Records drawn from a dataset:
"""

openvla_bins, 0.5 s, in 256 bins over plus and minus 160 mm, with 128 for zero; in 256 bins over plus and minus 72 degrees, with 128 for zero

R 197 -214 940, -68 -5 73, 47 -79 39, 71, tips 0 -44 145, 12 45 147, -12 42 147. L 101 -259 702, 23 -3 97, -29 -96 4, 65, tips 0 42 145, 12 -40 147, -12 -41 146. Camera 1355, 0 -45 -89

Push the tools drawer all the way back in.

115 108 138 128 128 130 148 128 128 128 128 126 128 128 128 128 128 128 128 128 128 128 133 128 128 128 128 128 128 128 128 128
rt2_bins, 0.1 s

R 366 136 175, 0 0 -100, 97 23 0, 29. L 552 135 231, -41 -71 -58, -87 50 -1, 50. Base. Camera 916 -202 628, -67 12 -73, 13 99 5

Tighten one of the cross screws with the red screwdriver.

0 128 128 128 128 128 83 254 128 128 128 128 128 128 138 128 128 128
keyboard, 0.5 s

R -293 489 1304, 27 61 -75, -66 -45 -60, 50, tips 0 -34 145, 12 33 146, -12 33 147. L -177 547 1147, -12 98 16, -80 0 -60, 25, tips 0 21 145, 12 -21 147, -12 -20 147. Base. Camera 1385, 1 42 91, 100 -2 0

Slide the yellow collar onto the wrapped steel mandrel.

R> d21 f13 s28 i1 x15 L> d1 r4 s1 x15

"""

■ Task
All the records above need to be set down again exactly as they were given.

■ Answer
openvla_bins, 0.5 s, in 256 bins over plus and minus 160 mm, with 128 for zero; in 256 bins over plus and minus 72 degrees, with 128 for zero

R 197 -214 940, -68 -5 73, 47 -79 39, 71, tips 0 -44 145, 12 45 147, -12 42 147. L 101 -259 702, 23 -3 97, -29 -96 4, 65, tips 0 42 145, 12 -40 147, -12 -41 146. Camera 1355, 0 -45 -89

Push the tools drawer all the way back in.

115 108 138 128 128 130 148 128 128 128 128 126 128 128 128 128 128 128 128 128 128 128 133 128 128 128 128 128 128 128 128 128
rt2_bins, 0.1 s

R 366 136 175, 0 0 -100, 97 23 0, 29. L 552 135 231, -41 -71 -58, -87 50 -1, 50. Base. Camera 916 -202 628, -67 12 -73, 13 99 5

Tighten one of the cross screws with the red screwdriver.

0 128 128 128 128 128 83 254 128 128 128 128 128 128 138 128 128 128
keyboard, 0.5 s

R -293 489 1304, 27 61 -75, -66 -45 -60, 50, tips 0 -34 145, 12 33 146, -12 33 147. L -177 547 1147, -12 98 16, -80 0 -60, 25, tips 0 21 145, 12 -21 147, -12 -20 147. Base. Camera 1385, 1 42 91, 100 -2 0

Slide the yellow collar onto the wrapped steel mandrel.

R> d21 f13 s28 i1 x15 L> d1 r4 s1 x15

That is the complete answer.